Entity resolution can help you look at customers in aggregate groups rather than as individual users. For example, a cable service may want to standardize all customer actions within household entities rather than individual users. The cable company is not selling to each discrete member of a household but instead to the entire household, and so rather than focusing on customer identity resolution, the cable company will work at a higher household level. Similarly, a company that sells software to other companies may care about identities at the account level rather than worrying about individual users from within a client's account.
We've written a separate article about entity resolution, but the fundamental approaches for identity resolution and entity resolution are similar.
How Does Identity Resolution Work?
At a high level, the steps to build a customer 360 view based on identity resolution are:
- Create Identity Graphs. Identity Graphs are tables of known customer identifiers, that provide a “map” of how a company can stitch together customer interactions.
- Consolidate customer data. Companies use their Identity Graphs to link and deduplicate different customer actions.
- Link entities to customer data. Companies link other entities, such as households, to each individual customer profile.
Why Does Identity Resolution Matter?
While identity resolution is mainly focused on building a single customer profile, there are many other important downstream implications.
Benefits of Identity Resolution
By solving identity resolution, you can fully understand how customers interact with your brand and build a Customer 360 view. This deeper understanding of customers allows you to:
- Personalize the entire customer journey across ad channels, onsite/in-app experiences, or even in-store experiences
- Improve data quality for decision-making and analytics
- Comply with privacy regulations by keeping all customer records together so they can be easily managed
- Improve security by making it easier to identify fraudulent users
Identity Resolution Use Cases
While there are a near-limitless number of use cases that identity resolution can power, the list below should provide some practical use cases for building personalized experiences across channels and devices.
- Create More Accurate Product Recommendations: Get a complete picture of every product a user has interacted with to improve onsite product recommendations through messaging channels like email, SMS, and push notifications, and in paid remarketing ads.
- Enhance Omnichannel Marketing: Identify users who interacted on one device and remarket to them via other channels and on different devices. For example, If a user leaves items in an e-commerce cart on their desktop, you can send a push notification to their mobile device with a personalized offer to get them to complete their purchase.
- Improve Ad Suppression: Identify customers who have subscribed to your service and suppress them in future ad campaigns. This is especially important for pixel-based remarketing ad campaigns where you’re remarketing to seemingly anonymous site visitors who may be existing subscribers using a new device.
- Join Online and Offline Experiences: Identify customers who shopped online but tend to shop in-store so you can drive better, more informed marketing campaigns like mailing them a physical coupon vs. sending another email.
- Uplevel Analytics: By joining user sessions and actions together, you can more easily analyze cross-channel and cross-device user behavior to gain deeper insights into customer journey performance.
Identity Resolution’s Growing Importance for Privacy and Compliance
In addition to personalization, significant trends of increased regulation and customer demands for privacy and security have increased the importance of strong identity resolution for organizations.
More states and countries are adopting regulatory frameworks around CCPA, HIPAA, and GDPR that require companies to notify customers when they collect their data, provide customers with copies of their stored data, and sometimes even delete it.
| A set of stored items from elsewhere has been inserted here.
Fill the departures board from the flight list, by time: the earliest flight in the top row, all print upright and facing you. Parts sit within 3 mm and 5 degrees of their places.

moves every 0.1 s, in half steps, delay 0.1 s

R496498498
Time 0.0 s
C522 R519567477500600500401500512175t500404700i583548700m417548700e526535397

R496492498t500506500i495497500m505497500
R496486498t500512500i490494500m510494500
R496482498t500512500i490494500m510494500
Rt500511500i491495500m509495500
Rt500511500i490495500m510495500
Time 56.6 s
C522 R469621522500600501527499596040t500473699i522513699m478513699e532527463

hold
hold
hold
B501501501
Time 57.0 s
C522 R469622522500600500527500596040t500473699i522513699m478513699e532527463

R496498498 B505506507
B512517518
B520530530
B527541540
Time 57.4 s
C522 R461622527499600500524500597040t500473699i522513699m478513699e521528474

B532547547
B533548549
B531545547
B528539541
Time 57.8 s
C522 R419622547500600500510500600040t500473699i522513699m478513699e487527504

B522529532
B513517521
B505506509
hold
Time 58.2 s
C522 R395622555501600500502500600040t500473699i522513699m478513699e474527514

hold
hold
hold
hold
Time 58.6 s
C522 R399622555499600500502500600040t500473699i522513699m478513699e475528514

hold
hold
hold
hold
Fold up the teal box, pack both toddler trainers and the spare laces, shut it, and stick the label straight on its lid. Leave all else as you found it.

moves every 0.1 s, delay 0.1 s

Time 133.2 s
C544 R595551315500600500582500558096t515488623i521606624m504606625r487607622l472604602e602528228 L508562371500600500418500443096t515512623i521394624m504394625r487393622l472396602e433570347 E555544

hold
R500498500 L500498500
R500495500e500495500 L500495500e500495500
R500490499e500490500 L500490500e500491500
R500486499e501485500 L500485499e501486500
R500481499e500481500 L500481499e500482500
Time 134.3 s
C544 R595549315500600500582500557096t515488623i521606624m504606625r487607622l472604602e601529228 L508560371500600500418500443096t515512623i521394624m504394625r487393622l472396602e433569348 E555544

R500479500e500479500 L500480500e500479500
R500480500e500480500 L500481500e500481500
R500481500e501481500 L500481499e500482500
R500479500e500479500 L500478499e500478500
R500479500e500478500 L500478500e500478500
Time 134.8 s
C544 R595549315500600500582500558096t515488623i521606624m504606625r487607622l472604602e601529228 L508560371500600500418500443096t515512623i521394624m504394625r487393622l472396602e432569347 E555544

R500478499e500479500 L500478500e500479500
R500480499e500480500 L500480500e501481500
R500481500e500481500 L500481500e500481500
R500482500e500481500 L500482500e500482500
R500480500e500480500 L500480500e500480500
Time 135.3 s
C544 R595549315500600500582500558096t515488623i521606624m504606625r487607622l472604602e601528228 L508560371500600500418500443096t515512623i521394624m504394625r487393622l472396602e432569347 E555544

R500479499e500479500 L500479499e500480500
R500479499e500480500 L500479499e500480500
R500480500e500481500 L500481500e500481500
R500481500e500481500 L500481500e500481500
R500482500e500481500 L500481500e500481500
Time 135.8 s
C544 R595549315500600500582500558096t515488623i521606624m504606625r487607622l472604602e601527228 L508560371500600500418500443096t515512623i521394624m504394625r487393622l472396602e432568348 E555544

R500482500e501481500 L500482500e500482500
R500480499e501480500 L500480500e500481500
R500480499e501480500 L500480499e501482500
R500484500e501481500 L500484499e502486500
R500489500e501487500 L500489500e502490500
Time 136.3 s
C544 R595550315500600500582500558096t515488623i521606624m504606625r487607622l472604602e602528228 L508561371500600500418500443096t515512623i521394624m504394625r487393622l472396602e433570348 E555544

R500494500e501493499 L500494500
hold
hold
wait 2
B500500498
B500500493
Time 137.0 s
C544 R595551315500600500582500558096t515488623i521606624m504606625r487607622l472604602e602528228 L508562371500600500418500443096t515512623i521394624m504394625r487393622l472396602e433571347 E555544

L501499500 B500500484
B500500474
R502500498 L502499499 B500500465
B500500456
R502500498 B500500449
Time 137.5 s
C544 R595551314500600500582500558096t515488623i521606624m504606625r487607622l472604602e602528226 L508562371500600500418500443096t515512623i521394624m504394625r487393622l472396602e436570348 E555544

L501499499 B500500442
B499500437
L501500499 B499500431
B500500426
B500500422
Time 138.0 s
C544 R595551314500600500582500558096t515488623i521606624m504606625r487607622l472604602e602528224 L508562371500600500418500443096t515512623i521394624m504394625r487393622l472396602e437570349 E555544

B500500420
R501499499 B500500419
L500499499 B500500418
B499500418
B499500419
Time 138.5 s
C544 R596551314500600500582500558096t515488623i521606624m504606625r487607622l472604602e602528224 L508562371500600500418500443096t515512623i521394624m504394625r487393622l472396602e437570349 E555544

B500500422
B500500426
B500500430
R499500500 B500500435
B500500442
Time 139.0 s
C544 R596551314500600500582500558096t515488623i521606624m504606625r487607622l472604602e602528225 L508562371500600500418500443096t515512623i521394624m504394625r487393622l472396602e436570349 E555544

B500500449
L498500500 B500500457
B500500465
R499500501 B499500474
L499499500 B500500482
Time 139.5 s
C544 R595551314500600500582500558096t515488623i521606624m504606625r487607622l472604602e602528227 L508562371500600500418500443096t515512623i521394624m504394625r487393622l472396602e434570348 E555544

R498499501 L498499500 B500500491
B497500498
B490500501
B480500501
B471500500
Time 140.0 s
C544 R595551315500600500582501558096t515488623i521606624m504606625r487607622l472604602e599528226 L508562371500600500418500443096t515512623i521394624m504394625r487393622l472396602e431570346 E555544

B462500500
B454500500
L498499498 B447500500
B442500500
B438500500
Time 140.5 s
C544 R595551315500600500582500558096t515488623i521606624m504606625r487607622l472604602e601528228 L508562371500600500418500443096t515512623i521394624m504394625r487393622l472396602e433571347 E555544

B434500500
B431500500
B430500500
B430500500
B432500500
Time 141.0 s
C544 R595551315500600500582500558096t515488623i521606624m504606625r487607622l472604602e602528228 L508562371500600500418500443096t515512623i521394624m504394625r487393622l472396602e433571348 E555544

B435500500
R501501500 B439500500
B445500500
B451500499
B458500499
Identity resolution creates consolidated customer records, which can facilitate these requests for data transparency or deletion. When your customers opt out of marketing messaging, identity resolution can also help ensure that you truly stop reaching out to them across all your digital touchpoints.
This singular view of a customer can also be used in security and fraud prevention. Understanding when a single user tries to open multiple accounts, uses numerous credit cards with different zip codes, or takes other strange actions can help you identify and block fraudulent users.
Types of Identity Resolution
There are only two types of identity resolution: deterministic and probabilistic. Each is fairly different from the other.
1. Deterministic Identity Resolution
Deterministic identity resolution stitches together customer actions using first-party data that the customer has provided, such as when they login to your website. Deterministic identity resolution is meant to be as near as possible to 100% accurate because it’s not based on any assumptions but instead based on explicit customer actions.
For example, suppose a customer purchases in-store using their personal loyalty-rewards number and later browses the site on a desktop while logged in. Deterministic matching will stitch those activities together to the same customer profile. If the customer was not signed in while browsing, their anonymous browsing data would not be linked to their profile.
Deterministic identity resolution is valuable when high accuracy is required, such as to deliver personalized emails and messages across lifecycle marketing channels.
2. Probabilistic Identity Resolution
Probabilistic identity resolution uses predictive algorithms to stitch together customer actions. Unlike deterministic identity resolution, it’s not based exclusively on highly accurate first-party customer data signals such as logins. Still, it can use other signals like similar identifiers or actions from the same IP address, location, and wifi network. This is sometimes referred to as "fuzzy matching" identity resolution.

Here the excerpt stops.